Opinion: Boulder opportunity zone means tax breaks for the rich


According to the IRS, “Opportunity Zones are an economic development tool — that is, they are designed to spur economic development and job creation in distressed communities.” This concept was part of the 2017 Republican tax cut bill. About 8,700 census tracts have been approved as opportunity zones across the country.
Boulder’s opportunity zone was selected by the governor’s Office of Economic Development and our city government employees without consulting the City Council or the citizens. This census tract is about 2.5 square miles, and encompasses the area between 28th and 55th Streets, and from Arapahoe Road to Iris Avenue, with a notch cut out by Valmont and Airport roads. This “distressed community” includes the new Google office buildings, the 29th Street Mall and Boulder Junction. Obviously, this choice was not about helping the disadvantaged; it was about getting investors to dump yet more money into Boulder, plain and simple.(Diagonal Plaza is the only part of the opportunity zone that anyone has even argued needs help; but it is a tiny part, and the issue there is diffuse ownership, not money.)

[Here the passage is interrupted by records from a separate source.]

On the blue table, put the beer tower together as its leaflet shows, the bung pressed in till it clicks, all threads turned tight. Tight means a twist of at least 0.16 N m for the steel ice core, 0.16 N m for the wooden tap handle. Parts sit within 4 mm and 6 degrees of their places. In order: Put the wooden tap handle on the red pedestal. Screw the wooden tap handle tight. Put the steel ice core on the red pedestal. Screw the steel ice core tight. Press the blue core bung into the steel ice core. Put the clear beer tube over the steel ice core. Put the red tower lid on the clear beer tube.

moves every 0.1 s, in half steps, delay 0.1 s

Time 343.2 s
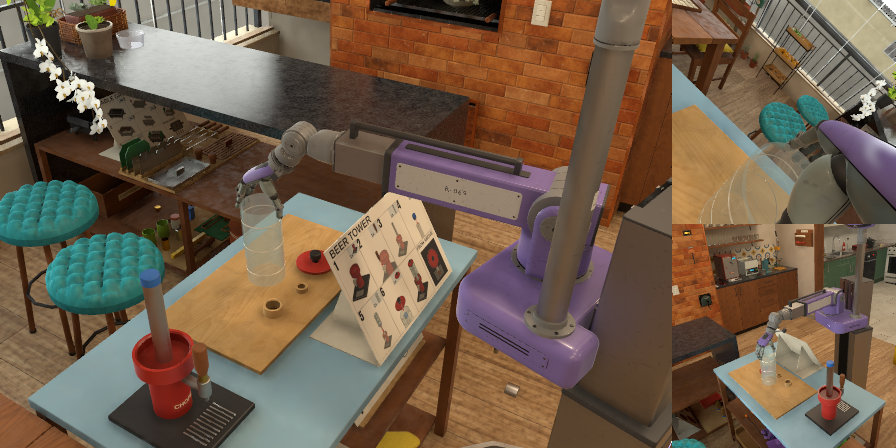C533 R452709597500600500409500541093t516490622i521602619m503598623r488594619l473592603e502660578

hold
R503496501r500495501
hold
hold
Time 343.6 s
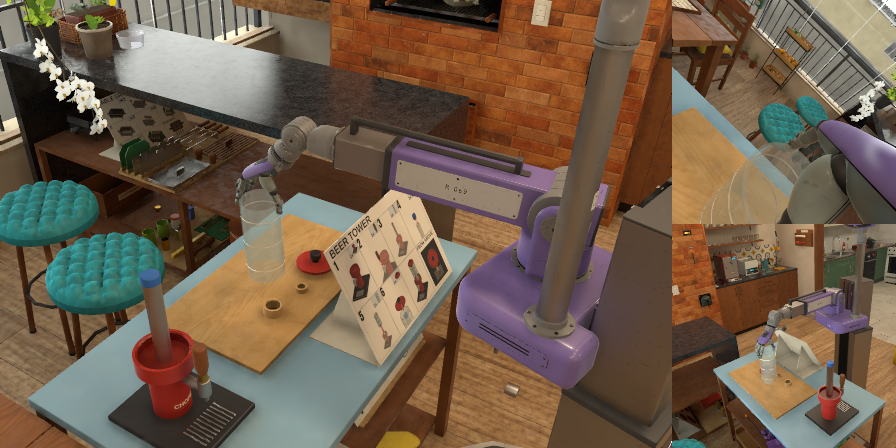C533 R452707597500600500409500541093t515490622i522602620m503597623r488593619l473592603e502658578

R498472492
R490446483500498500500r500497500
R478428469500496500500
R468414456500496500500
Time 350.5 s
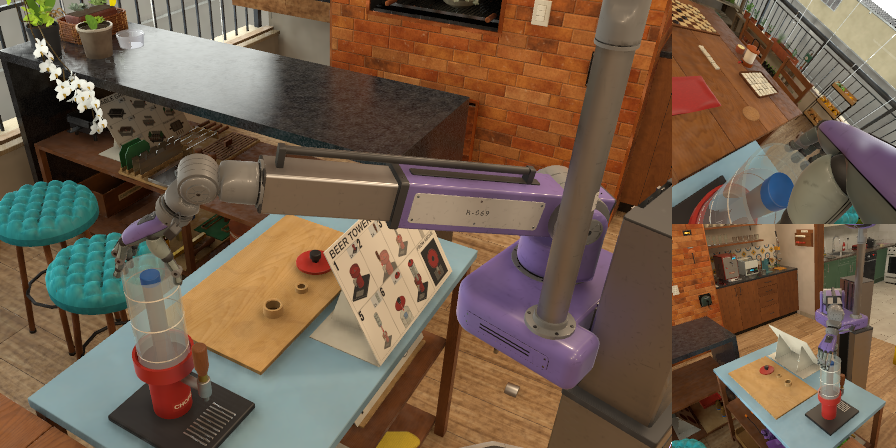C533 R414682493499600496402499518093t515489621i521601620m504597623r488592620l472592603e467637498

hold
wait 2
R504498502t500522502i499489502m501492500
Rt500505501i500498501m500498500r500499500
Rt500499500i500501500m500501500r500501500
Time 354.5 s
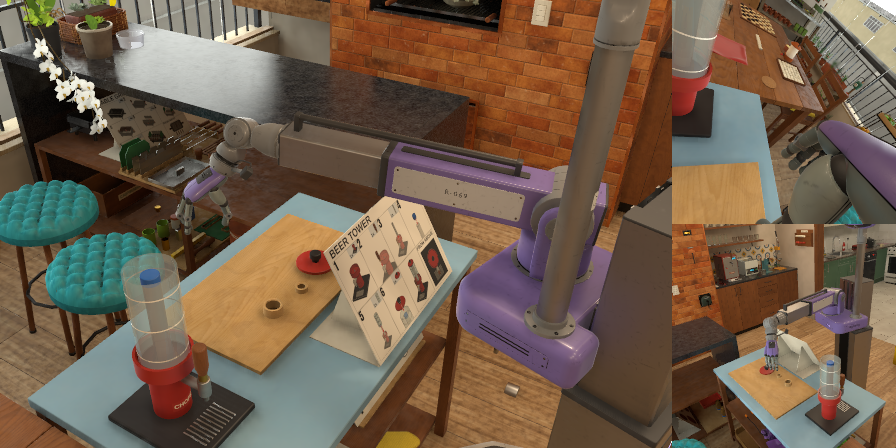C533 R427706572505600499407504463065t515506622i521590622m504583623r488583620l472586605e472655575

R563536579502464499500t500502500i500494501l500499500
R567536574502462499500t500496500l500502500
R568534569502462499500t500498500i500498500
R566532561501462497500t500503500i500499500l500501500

Here’s the IRS jargon describing the financial benefits to investors: “If the investor holds the investment in the Opportunity Fund for at least ten years, the investor is eligible for an increase in basis of the QOF investment equal to its fair market value on the date that the QOF investment is sold or exchanged.” In other words, if you stay in for 10 years, you pay no 20 percent federal capital gains tax on the sale. Also, “Investors can defer tax on any prior gains invested in a Qualified Opportunity Fund (QOF) until the earlier of the date on which the investment in a QOF is sold or exchanged, or December 31, 2026. If the QOF investment is held for longer than 5 years, there is a 10% exclusion of the deferred gain. If held for more than 7 years, the 10% becomes 15%.” So you can also save on the capital gains tax on your previous investment.
A quick calculation shows that, properly structured, investing in an opportunity zone could multiply the return on your investment. As one developer said in the Oct. 23 Wall Street Journal, “This was a jackpot.” So investors will look for the most reliable and profitable deals, i.e. solid projects in high growth areas. This increased demand will cause property prices to shoot up even faster. And this will divert money from truly distressed communities that actually need help.

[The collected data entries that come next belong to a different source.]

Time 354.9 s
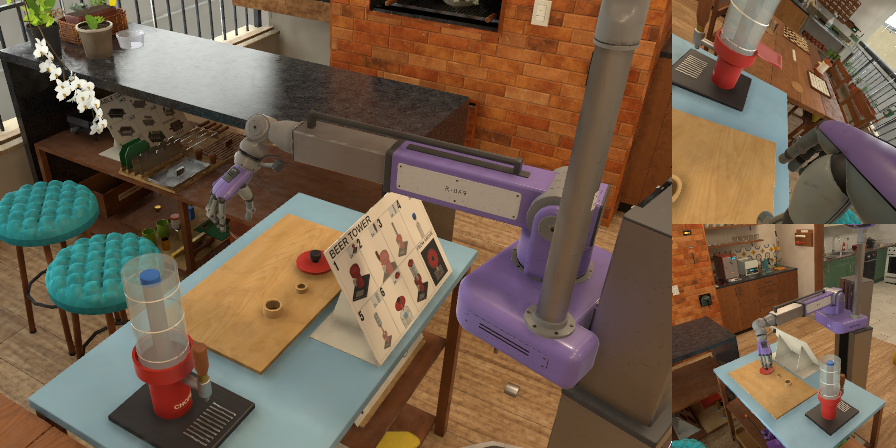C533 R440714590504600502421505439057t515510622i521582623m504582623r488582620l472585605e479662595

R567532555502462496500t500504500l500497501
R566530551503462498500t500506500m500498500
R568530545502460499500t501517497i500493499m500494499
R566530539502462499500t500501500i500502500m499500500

In the now old-fashioned “urban renewal” process, the local government decided if an area was “blighted,” and if so gave projects relief from incremental tax increases. But in opportunity zones, local governments have no say, so any community benefits will be accidental. The real beneficiaries in places like Boulder are those who have money to invest and then can avoid paying taxes on their profits. By the way, we’ll never know who is taking advantage of this, because the evidence is hidden in people’s tax returns; no public records exist. Also, investments must go through a “Qualified Opportunity Fund.” But the entities that create these (investment funds, big developers, etc.) are generally not interested in small investors, so the tax benefit will go to those who really don’t need them.
Opportunity zones decrease revenue to the federal government and so increase our national debt, now at the highest debt-to-GDP ratio since the end of World War II. Of course opportunity zones are not the only such scam. In June, our city government was involved with the Colorado Economic Development Commission’s approval of $2.9 million worth of state tax breaks — over $10,000 per employee — so that a German fitness equipment maker would locate in Boulder.

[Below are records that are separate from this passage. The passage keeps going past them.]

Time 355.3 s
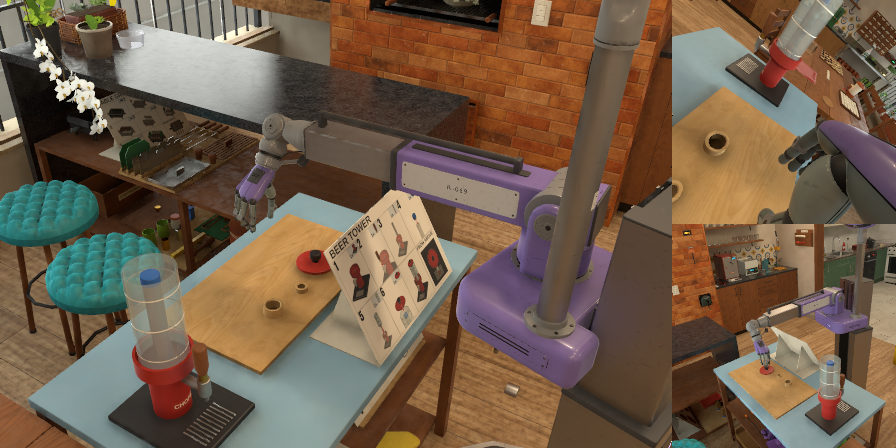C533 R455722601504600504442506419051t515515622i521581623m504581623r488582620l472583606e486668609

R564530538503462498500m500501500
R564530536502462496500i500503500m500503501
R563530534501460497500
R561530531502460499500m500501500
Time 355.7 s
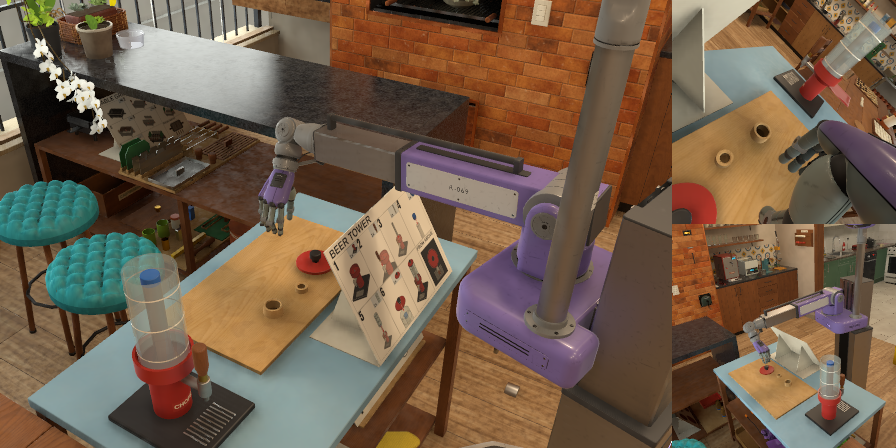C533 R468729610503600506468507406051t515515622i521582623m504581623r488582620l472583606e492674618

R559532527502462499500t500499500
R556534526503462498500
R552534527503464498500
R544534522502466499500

Approval of this absurd Boulder opportunity zone really accentuates the need to revise how much and what type of new building we allow in the opportunity zone, and what they should contribute to the community, before the whole area is over-developed, housing prices shoot up further, and traffic deadlocks.
Because we have no control over the use of the opportunity zone tax breaks, we’ll have to do some serious re-zoning and do it fast. A case in point is the recently proposed conversion of Macy’s in 29th Street to 150,000 square feet of office space, using the opportunity zone mechanism. Boulder does not need more jobs.
The city council should also require the city manager to immediately release all communications and analyses related to this totally opaque process. We citizens deserve to know how all this occurred without our being fully informed and properly included.